Supreme Court Says Human Genes Cannot Be Patented, Striking Down Breast and Ovarian Cancer Gene Patents

Human genetic sequences cannot be patented, the U.S. Supreme Court ruled Thursday in an unexpected decision that is a tremendous public interest victory.


“Myriad [Genetics] did not create anything,” the Supreme Court held, in a lawsuit that challenged the firm’s monopoly on two gene sequences used in expensive tests that reveal whether women have an inherited risk of breast and ovarian cancer. “To be sure, it found an important and useful gene, but separating that gene from its surrounding genetic material is not an act of invention.”

The immediate impact gives other biotech firms the go-ahead to develop less-expensive DNA-based tests for the genetic risk of breast and ovarian cancer. Looking down the road, the ruling will force biotech companies to rethink their business models that have been based on ‘owning’ the building blocks of life.

“The Court rightfully found that patents cannot be awarded for something so fundamental to nature as DNA,” said Daniel B. Ravicher, Executive Director of the Public Patent Foundation, which lead the suit challenging two patents awarded for gene sequences tied to breast and ovarian cancer. “Bottom line, diagnostic genetic testing is now free from any patent threat, forever, and the poor can now have their genes tested as freely as the rich.”

Women’s health care advocates immediately hailed the Court’s decision, saying it put patients' health and scientific research ahead of private corporate profits.

“This ruling makes a huge and immediate difference to those with a known and suspected inherited risk of breast cancer,” said Karuna Kagger, executive director of Breast Cancer Action. “It is a tremendous victory for all people everywhere. The Supreme Court has taken a significant stand to limit the rights of companies to own human genes by striking down Myriad’s monopoly.”

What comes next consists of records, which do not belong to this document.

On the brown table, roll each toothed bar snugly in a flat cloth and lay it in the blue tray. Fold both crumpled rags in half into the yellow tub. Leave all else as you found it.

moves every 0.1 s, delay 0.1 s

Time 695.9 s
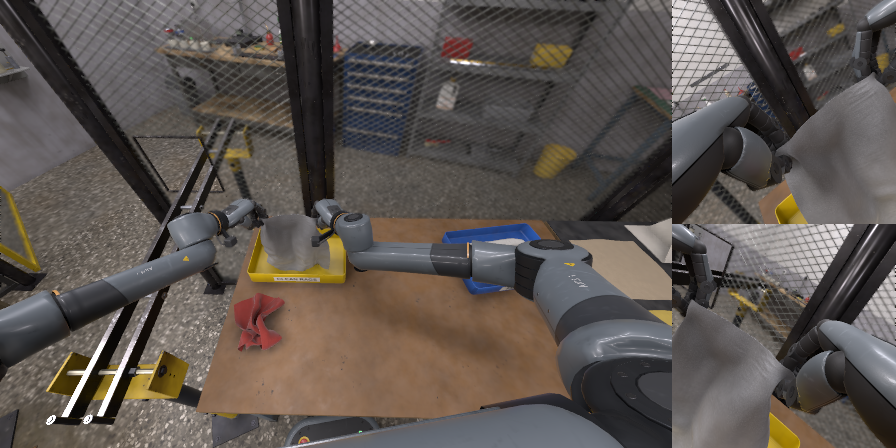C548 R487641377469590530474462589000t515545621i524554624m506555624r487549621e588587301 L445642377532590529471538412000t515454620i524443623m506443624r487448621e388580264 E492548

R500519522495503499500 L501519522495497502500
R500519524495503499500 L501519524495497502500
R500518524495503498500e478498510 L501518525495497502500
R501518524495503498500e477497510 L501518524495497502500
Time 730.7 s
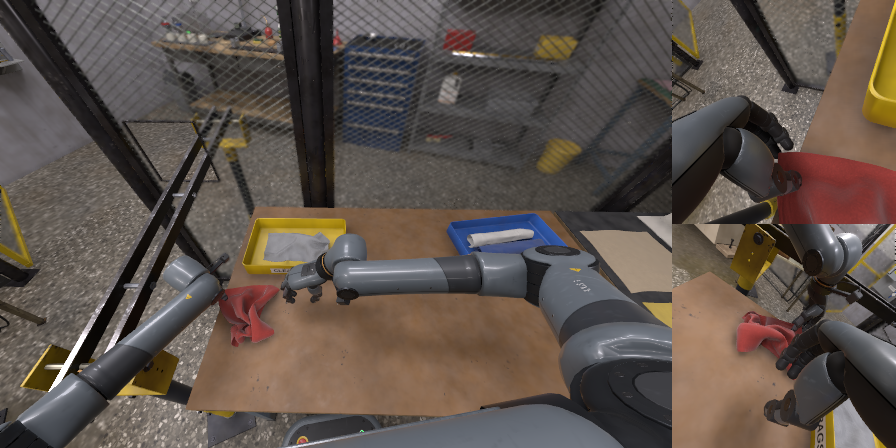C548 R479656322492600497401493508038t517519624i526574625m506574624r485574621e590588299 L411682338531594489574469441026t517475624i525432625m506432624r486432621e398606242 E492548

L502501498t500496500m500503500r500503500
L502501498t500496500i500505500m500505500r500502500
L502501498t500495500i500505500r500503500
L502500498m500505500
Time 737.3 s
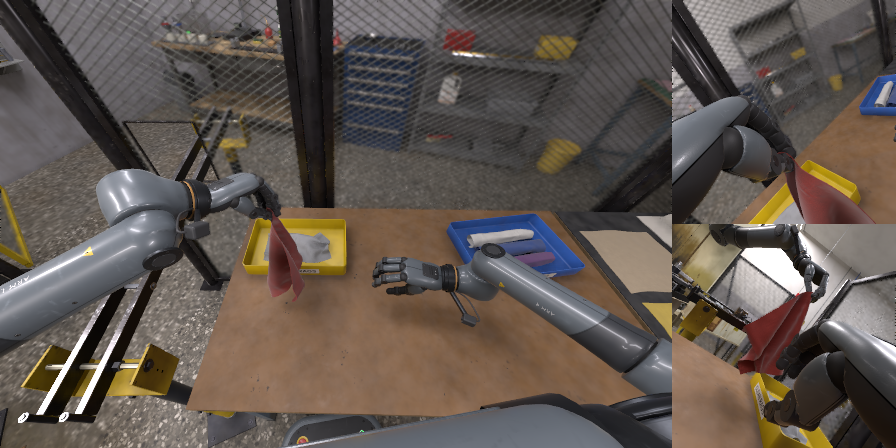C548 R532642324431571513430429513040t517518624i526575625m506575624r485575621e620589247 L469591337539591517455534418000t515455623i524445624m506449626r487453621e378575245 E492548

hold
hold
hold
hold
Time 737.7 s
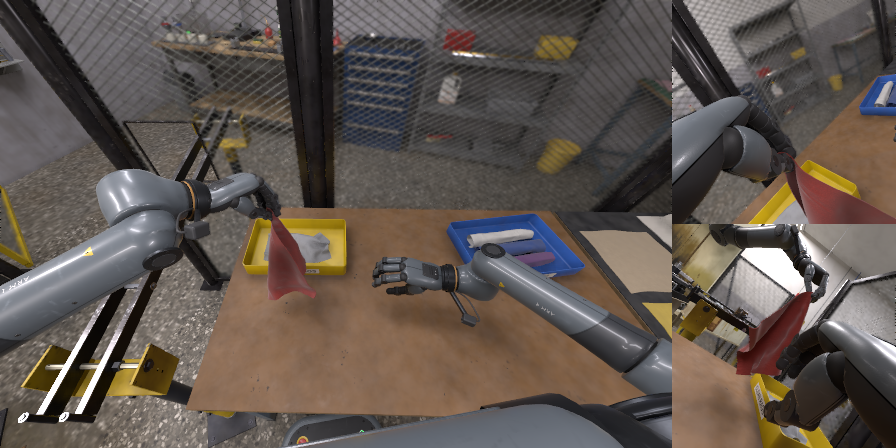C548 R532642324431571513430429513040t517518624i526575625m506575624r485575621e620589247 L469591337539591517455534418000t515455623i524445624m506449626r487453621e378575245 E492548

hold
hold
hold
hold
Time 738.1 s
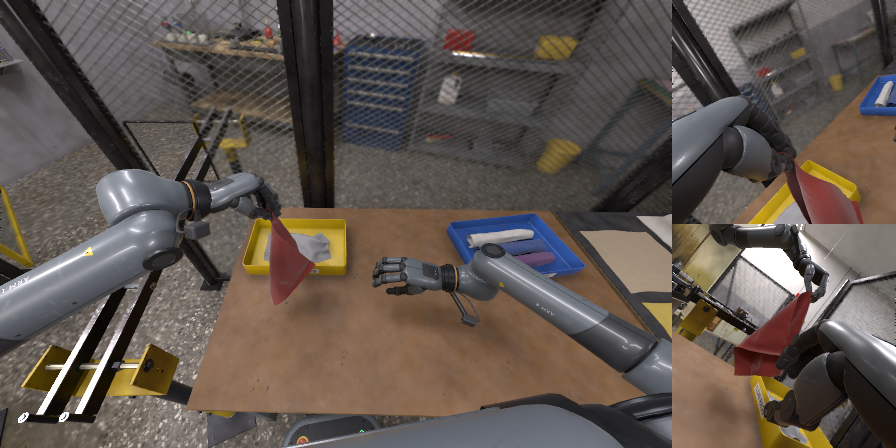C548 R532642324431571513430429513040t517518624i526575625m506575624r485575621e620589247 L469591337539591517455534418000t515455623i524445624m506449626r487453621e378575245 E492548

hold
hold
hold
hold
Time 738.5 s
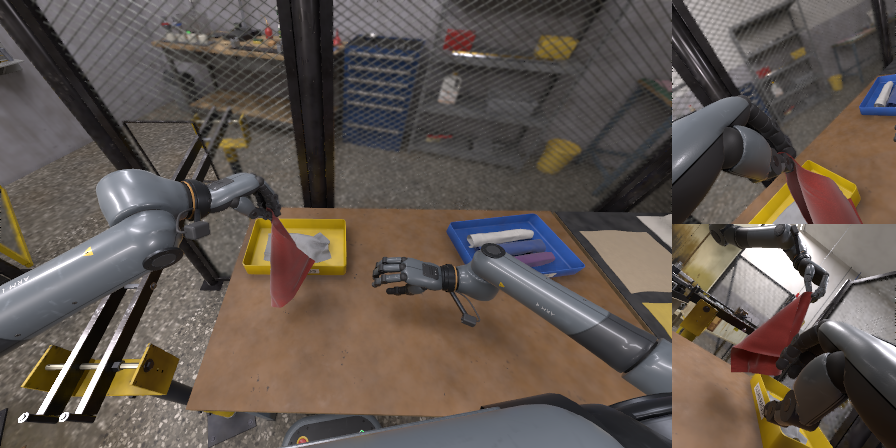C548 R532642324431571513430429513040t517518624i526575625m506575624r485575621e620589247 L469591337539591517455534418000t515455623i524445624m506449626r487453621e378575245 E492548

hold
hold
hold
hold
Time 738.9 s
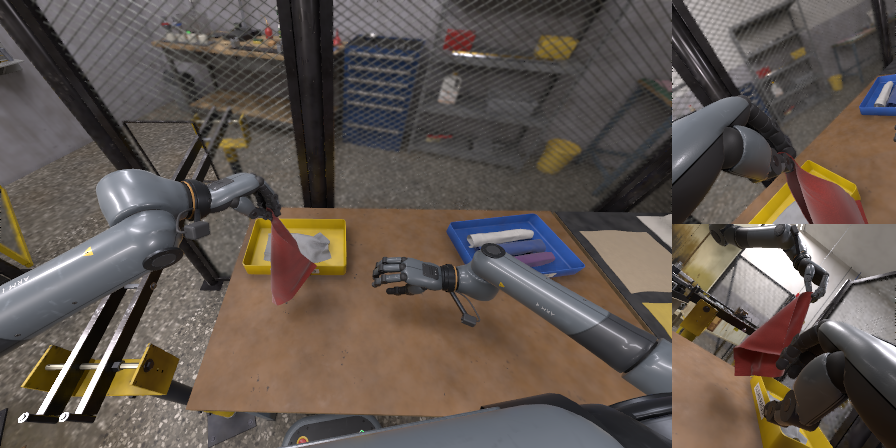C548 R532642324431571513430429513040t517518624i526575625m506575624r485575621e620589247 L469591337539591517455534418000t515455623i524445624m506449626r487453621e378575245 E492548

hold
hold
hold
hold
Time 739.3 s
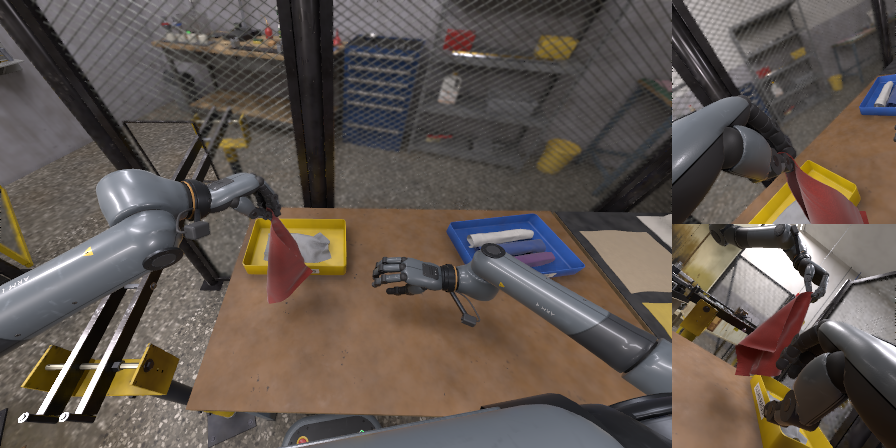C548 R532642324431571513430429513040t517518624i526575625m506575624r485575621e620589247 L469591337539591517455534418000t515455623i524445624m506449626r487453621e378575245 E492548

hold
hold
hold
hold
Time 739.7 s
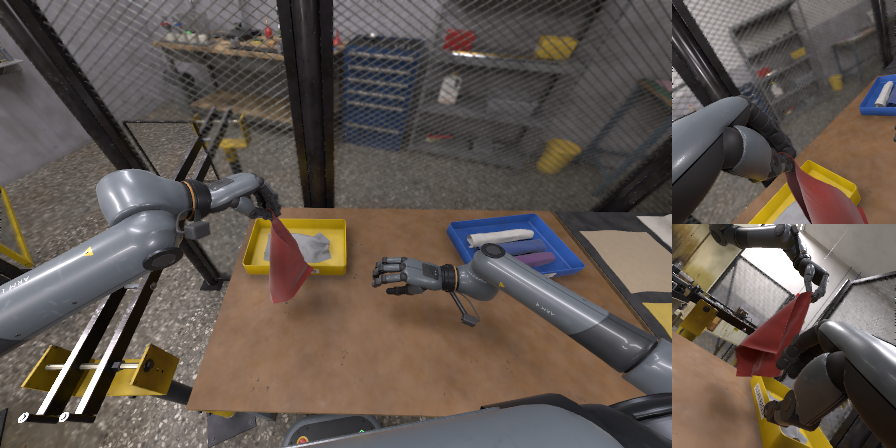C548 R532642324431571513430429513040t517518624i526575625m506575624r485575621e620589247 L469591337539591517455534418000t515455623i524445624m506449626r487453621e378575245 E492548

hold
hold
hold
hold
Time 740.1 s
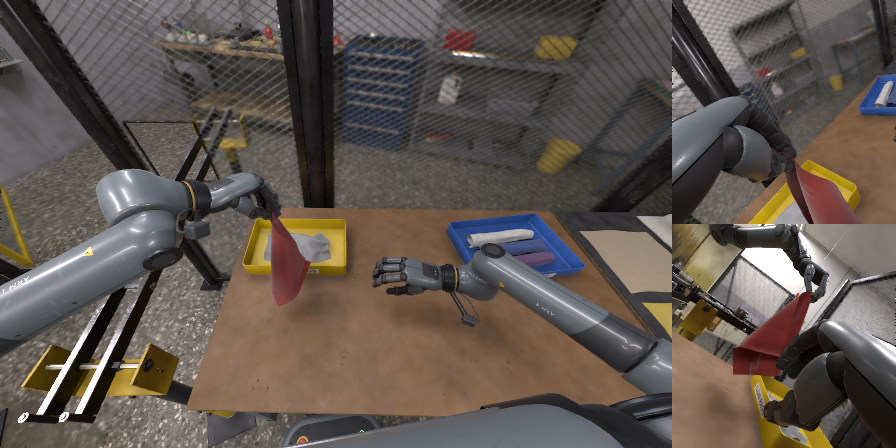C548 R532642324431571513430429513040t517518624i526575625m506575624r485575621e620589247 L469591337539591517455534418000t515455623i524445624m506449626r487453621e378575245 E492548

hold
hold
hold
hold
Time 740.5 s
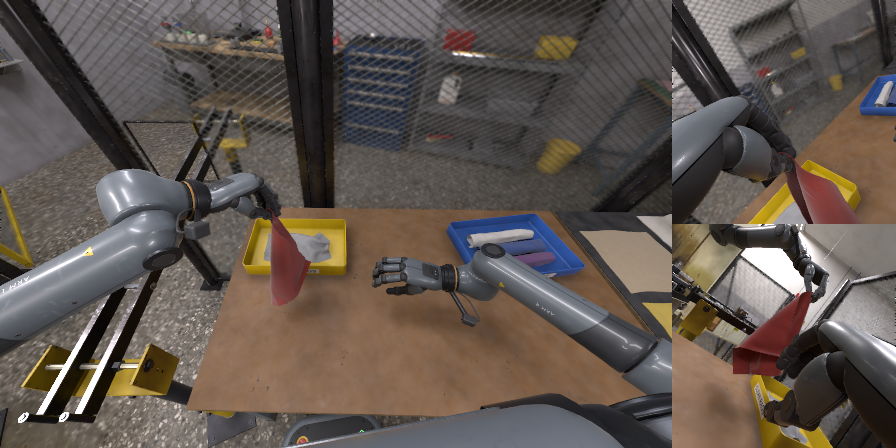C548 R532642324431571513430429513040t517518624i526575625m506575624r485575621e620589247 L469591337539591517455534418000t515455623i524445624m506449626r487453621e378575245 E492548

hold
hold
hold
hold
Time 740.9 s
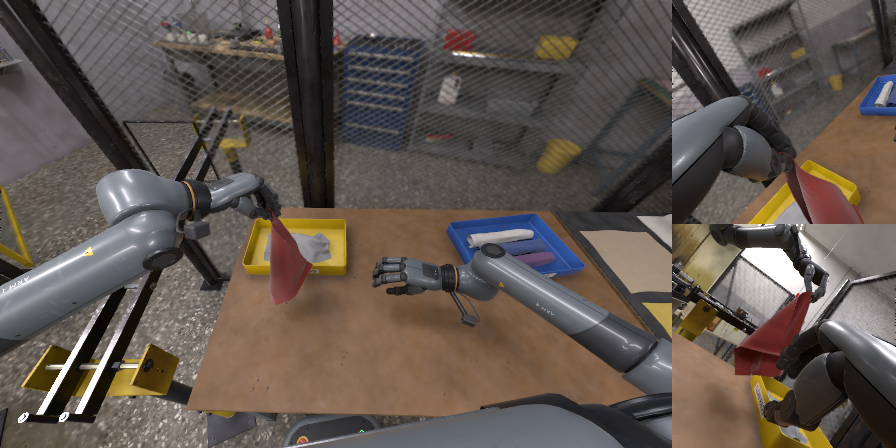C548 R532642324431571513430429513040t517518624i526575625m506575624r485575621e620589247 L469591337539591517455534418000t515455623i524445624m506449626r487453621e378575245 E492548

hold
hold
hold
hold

“The Court struck down a major barrier to patient care and medical innovation,” said Sandra Park, senior staff attorney with the ACLU Women’s Rights Project, which was a co-counsel in the lawsuit. “Myriad did not invent the BCRA [breast and ovarian cancer] genes and should not control them.”

The public interest attorneys challenged two patents issued to Myriad Genetics, saying they created a monopoly that not only prevented women from getting less-costly breast and ovarian cancer tests and second medical opinions, but also restricted scientists from doing additional research on the gene sequences. Their lawsuit was filed on behalf of researchers, genetic counselors, patients, breast cancer and women's health groups, and medical associations representing 150,000 geneticists, pathologists, and scientific laboratory professionals.

The patents allowed Myriad Genetics, a Utah-based company, to control access to the genes, known as BRCA1 and BRCA2, which limited others from doing tests or research. The patents also allowed Myriad to set the terms and cost of testing. The firm argued that it needed the patents to protect hundreds of millions of dollars in research that lead to its tests. That argument was also made by other biotech firms, saying that without such monopolies that it would inhibit scientific research and medical breakthroughs.

The Court’s unanimous ruling, written by conservative Justice Clarence Thomas, found that the patents on human genes are invalid. That represents a major shift in law and overturns the current policy of the U.S. Trademark and Patent Office, which has issued more than 40,000 patents tied to genetic material since 1984. Delving into gene science, the Court found that patents on complementary DNA, or cDNA, however, are patent-eligible. But scientists can provide genetic testing without relying on cDNA, which lifted the patent obstacle to offering genetic diagnostic testing.

“Because of this ruling, patients will have greater access to genetic testing and scientists can engage in research on these genes without fear of being sued,” Park said.

The patent-based restrictions on examining the BRCA genes have had devastating results.

The public interest lawyers pointed to women such as Kathleen Maxian of Buffalo, N.Y., who is suffering from late-stage ovarian cancer that she believes could have been found and removed if Myriad’s patents did not stop labs for routinely looking for the cancers.

Lisbeth Ceriani, a breast cancer survivor and plaintiff, was faced with having to pay over $4,000 for Myriad’s testing to determine if she carried a genetic mutation associated with hereditary ovarian cancer because Myriad had refused to enter into a contract with her insurance company. She was forced to wait 18 months before being able to raise the funds to pay for the tests, at which point she learned she did indeed carry a mutation.

“I’m relieved that no other women will have to go through what I went through,” said Ceriani. “I’m so glad that the Supreme Court agrees that women deserve full access to vital information from their own bodies.”

Harry Ostrer, a medical geneticist who also was a plaintiff in the case, called the ruling “thrilling” and predicted that it would cut costs for breast and ovarian cancer screening, especially for low-income women and the uninsured.

“Ensuring equal access to genetic testing is one of the key aspects of this ruling,” he said.

The case was the first challenge brought to human gene patents in the U.S.